Referring now to FIG. 1, a block diagram of one implementation of a computing system 100 is shown. In one implementation, computing system 100 includes at least processors 105A-N, input/output (I/O) interfaces 120, bus 125, memory controller(s) 130, network interface 135, memory device(s) 140, display controller 150, and display 155. In other implementations, computing system 100 includes other components and/or computing system 100 is arranged differently. Processors 105A-N are representative of any number of processors which are included in system 100. In several implementations, one or more of processors 105A-N are configured to execute a plurality of instructions to perform functions as described with respect to FIGS. 4-9 herein.

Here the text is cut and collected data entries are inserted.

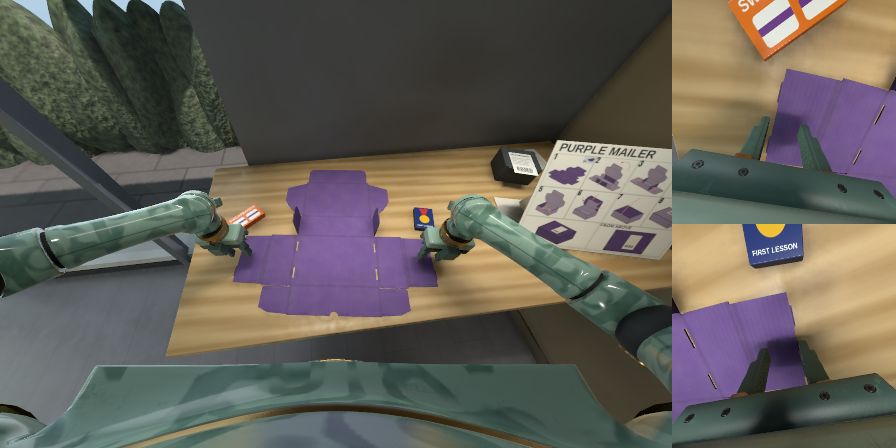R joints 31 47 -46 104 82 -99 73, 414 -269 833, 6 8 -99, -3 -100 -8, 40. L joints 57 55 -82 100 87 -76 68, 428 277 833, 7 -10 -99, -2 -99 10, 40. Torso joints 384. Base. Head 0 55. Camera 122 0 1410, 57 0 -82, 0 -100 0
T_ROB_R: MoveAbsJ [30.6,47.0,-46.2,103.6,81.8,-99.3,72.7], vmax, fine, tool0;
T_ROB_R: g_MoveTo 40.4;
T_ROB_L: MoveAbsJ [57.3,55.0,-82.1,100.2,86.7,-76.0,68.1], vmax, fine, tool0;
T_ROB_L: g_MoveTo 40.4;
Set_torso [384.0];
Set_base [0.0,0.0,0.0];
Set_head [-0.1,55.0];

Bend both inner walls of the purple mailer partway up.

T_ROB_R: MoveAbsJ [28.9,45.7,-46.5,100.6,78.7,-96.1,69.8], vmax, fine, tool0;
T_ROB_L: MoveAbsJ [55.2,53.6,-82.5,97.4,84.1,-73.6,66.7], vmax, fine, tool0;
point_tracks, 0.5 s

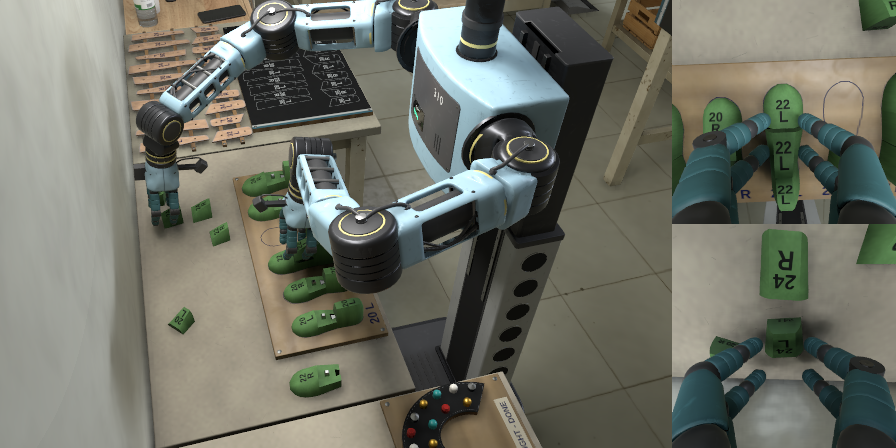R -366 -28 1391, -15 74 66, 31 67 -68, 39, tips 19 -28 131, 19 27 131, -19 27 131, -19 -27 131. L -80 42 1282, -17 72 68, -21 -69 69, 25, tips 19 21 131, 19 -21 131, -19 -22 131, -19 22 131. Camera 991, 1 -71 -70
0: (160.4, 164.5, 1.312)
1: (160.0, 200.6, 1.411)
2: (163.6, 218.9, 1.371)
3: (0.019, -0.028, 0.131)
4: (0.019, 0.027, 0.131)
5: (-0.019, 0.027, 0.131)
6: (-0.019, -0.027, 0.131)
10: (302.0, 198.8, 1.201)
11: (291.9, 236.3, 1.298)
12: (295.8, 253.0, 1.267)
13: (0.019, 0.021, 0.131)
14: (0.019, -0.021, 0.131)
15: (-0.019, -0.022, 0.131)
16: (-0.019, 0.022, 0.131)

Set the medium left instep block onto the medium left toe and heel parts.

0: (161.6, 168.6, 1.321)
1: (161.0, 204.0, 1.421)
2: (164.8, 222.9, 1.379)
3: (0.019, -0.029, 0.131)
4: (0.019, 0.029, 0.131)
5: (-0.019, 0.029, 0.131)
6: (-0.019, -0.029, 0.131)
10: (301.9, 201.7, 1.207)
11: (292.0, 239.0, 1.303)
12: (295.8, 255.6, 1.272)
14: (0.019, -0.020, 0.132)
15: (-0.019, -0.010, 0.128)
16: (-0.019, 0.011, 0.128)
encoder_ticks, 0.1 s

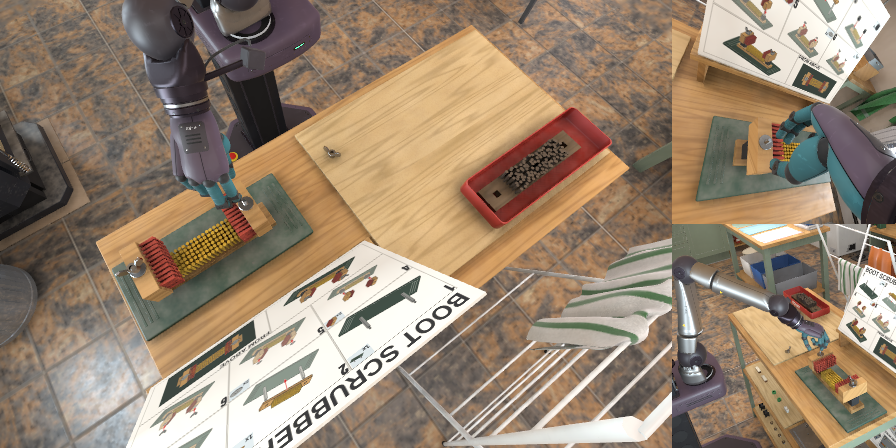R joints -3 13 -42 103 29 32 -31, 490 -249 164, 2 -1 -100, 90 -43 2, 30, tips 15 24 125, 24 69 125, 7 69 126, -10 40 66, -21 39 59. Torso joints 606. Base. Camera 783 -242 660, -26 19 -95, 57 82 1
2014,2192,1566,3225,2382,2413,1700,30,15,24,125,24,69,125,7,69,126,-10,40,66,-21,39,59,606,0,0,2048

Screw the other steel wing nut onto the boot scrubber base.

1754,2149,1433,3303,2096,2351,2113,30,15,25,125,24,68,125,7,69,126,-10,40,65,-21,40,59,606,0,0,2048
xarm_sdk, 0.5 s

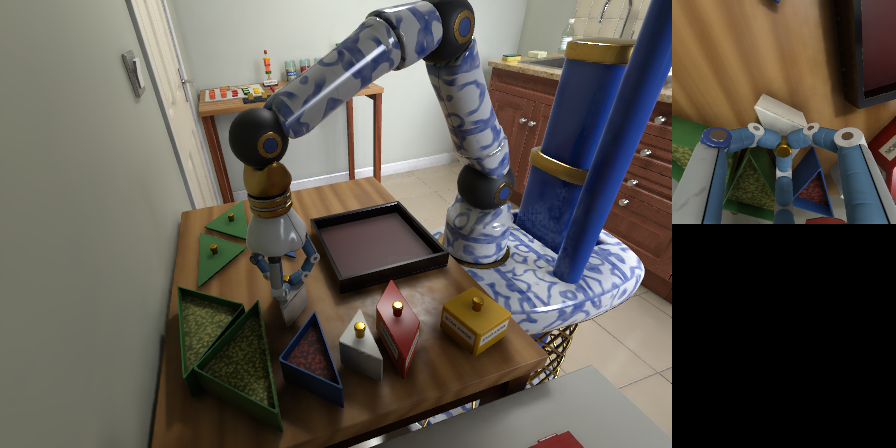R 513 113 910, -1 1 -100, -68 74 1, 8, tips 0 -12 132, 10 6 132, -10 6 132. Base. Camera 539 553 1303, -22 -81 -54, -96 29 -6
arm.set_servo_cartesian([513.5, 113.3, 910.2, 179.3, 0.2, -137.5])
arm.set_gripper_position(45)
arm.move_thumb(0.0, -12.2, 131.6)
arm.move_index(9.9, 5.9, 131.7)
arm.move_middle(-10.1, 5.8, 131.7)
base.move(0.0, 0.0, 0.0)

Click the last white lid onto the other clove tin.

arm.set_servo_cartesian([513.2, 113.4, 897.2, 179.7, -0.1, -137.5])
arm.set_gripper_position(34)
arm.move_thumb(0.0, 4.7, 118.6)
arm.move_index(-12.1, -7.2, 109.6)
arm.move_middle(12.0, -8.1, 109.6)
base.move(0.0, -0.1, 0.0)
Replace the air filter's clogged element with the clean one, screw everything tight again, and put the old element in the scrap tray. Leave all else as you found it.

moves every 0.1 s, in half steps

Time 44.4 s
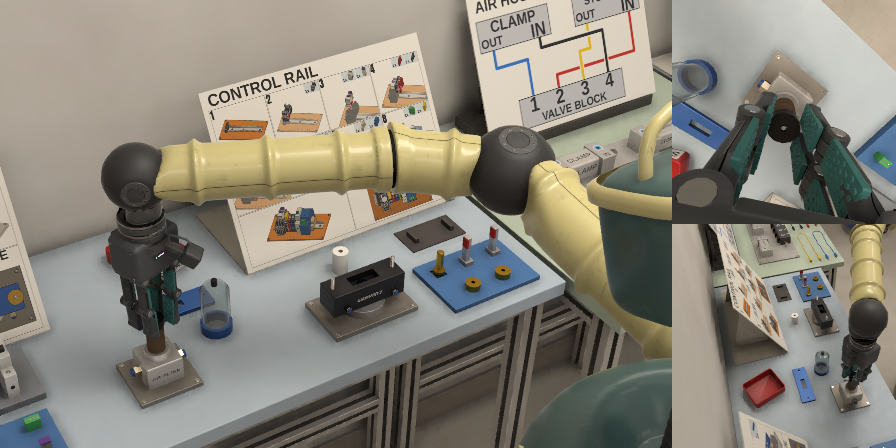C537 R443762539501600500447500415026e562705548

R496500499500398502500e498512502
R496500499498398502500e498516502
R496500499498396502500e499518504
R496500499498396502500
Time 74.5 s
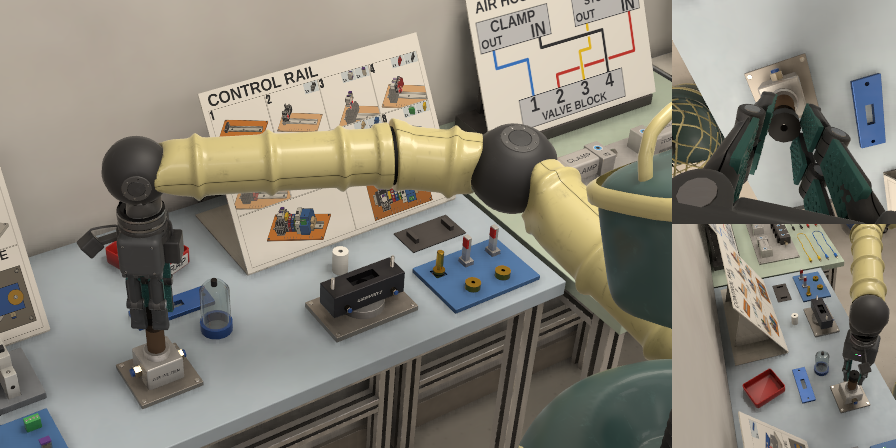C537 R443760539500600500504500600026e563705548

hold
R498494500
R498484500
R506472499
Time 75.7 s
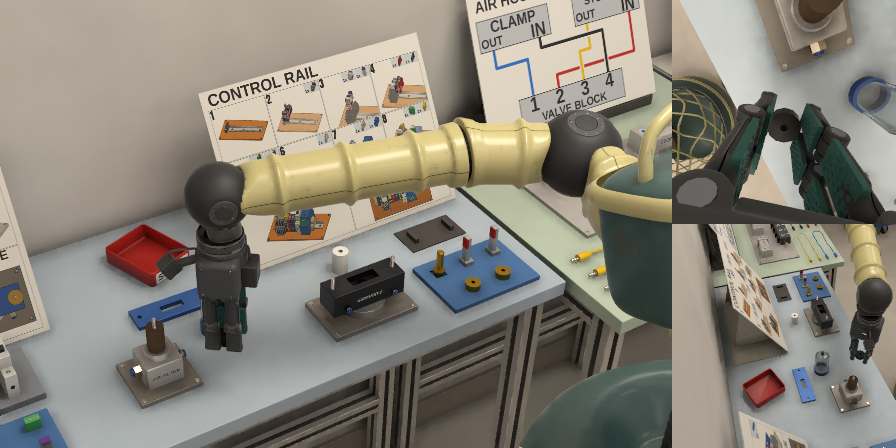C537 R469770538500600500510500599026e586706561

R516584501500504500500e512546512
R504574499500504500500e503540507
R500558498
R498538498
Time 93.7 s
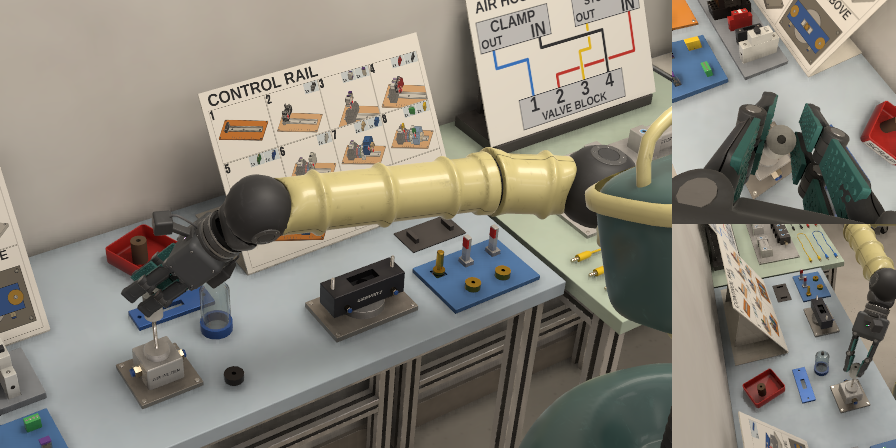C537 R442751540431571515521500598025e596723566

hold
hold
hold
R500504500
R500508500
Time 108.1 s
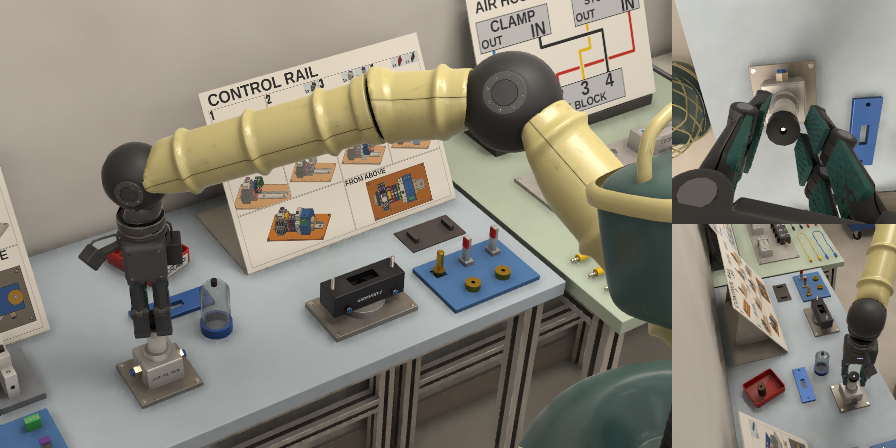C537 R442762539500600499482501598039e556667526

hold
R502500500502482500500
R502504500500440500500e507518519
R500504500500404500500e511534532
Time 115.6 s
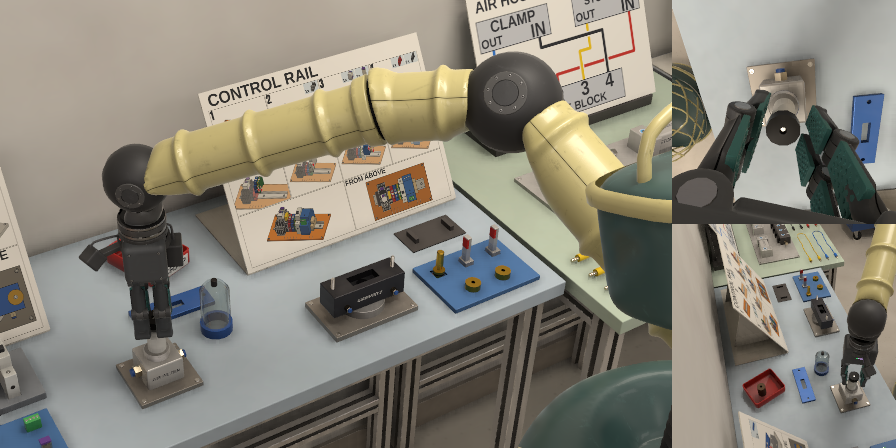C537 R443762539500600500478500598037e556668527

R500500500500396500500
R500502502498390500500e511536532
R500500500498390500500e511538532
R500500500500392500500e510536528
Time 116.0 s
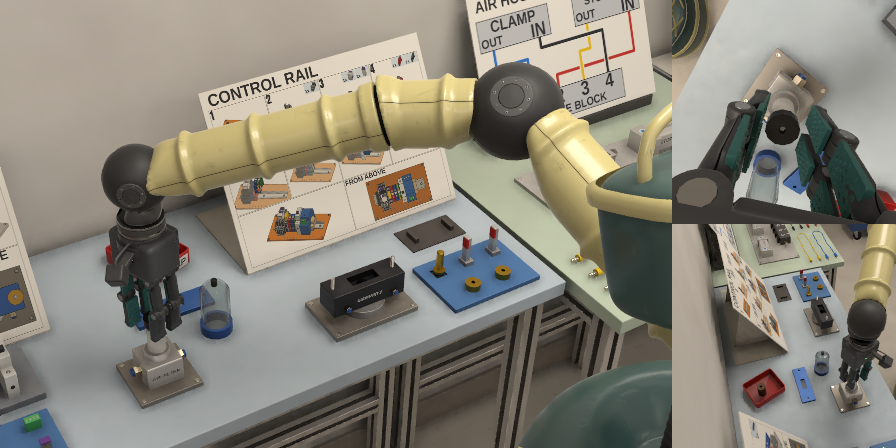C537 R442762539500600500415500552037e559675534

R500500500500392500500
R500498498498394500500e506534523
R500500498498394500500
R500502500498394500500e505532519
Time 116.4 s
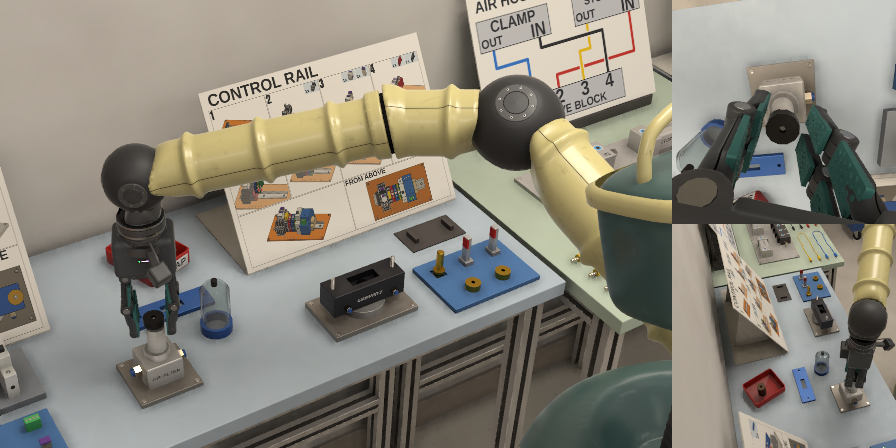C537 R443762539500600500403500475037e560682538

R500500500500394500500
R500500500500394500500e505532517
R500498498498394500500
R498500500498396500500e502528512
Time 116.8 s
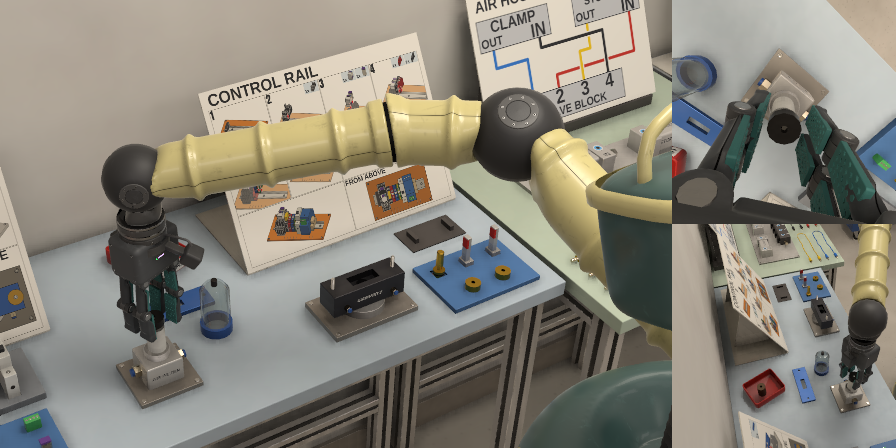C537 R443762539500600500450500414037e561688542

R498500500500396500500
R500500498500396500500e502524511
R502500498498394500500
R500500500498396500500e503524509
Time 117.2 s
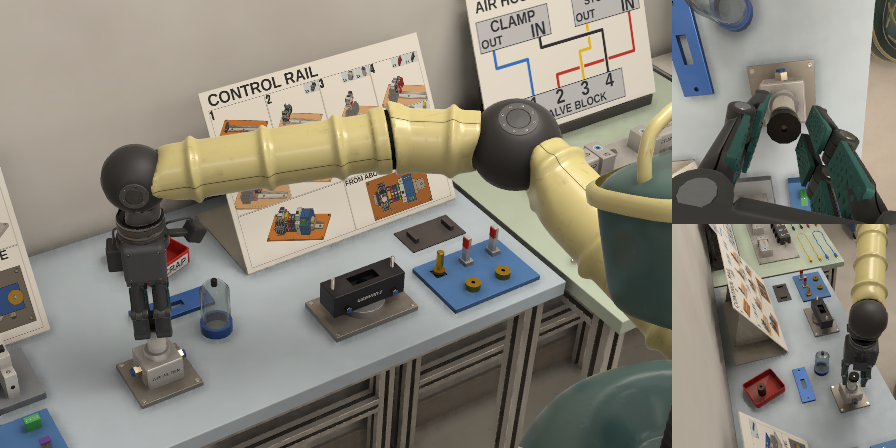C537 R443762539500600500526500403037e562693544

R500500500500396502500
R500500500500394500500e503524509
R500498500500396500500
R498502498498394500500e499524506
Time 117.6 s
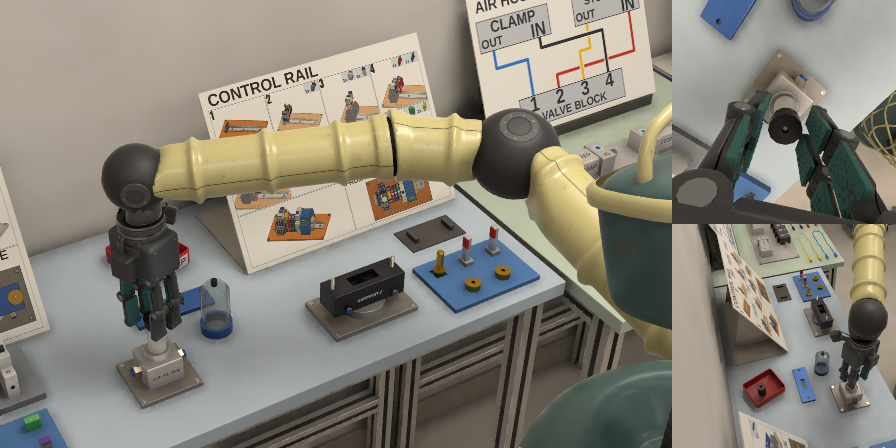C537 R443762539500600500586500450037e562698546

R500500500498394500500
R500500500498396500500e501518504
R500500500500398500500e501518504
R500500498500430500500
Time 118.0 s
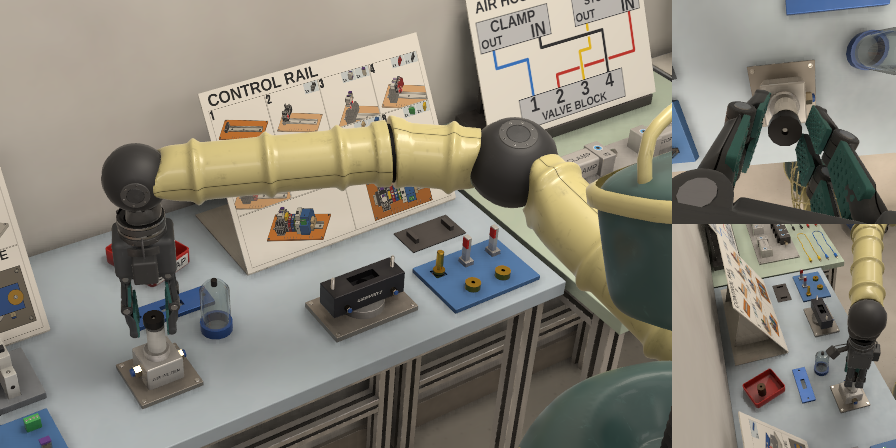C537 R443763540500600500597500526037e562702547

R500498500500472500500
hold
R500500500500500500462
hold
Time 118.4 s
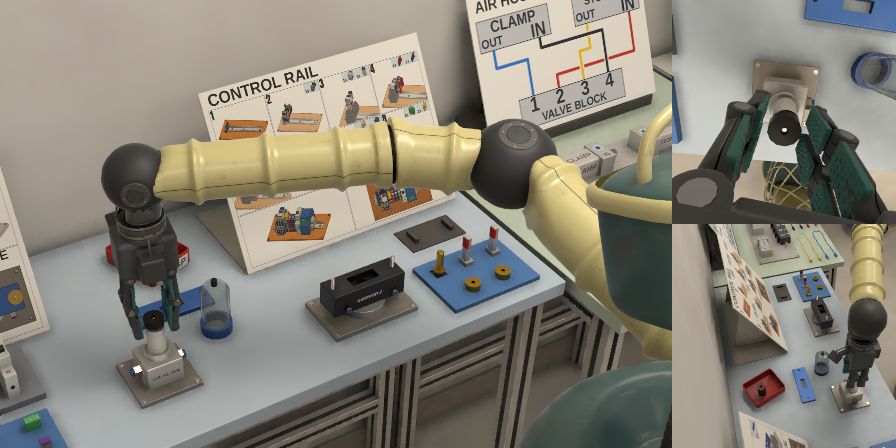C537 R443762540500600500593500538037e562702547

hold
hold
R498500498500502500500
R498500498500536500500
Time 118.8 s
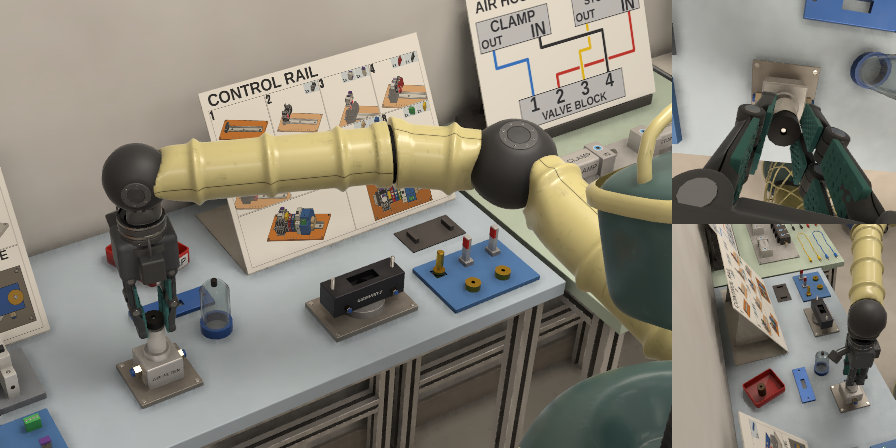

In one implementation, processor 105A is a general purpose processor, such as a central processing unit (CPU). In one implementation, processor 105N is a data parallel processor with a highly parallel architecture. Data parallel processors include graphics processing units (GPUs), digital signal processors (DSPs), field programmable gate arrays (FPGAs), application specific integrated circuits (ASICs), and so forth. In some implementations, processors 105A-N include multiple data parallel processors. In one implementation, processor 105N is a GPU which provides pixels to display controller 150 to be driven to display 155.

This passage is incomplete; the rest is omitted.